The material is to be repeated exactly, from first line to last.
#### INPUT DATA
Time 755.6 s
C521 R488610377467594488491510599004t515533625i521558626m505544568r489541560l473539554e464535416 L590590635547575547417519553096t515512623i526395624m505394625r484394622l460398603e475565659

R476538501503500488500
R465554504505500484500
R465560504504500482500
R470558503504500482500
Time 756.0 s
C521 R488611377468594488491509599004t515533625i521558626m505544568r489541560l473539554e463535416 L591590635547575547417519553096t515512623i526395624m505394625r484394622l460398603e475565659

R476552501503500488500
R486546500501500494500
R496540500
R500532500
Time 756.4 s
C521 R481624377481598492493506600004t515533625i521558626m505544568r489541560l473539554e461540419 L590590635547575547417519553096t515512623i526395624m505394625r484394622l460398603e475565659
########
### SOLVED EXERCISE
Time 755.6 s
C521 R488610377467594488491510599004t515533625i521558626m505544568r489541560l473539554e464535416 L590590635547575547417519553096t515512623i526395624m505394625r484394622l460398603e475565659

R476538501503500488500
R465554504505500484500
R465560504504500482500
R470558503504500482500
Time 756.0 s
C521 R488611377468594488491509599004t515533625i521558626m505544568r489541560l473539554e463535416 L591590635547575547417519553096t515512623i526395624m505394625r484394622l460398603e475565659

R476552501503500488500
R486546500501500494500
R496540500
R500532500
Time 756.4 s
C521 R481624377481598492493506600004t515533625i521558626m505544568r489541560l473539554e461540419 L590590635547575547417519553096t515512623i526395624m505394625r484394622l460398603e475565659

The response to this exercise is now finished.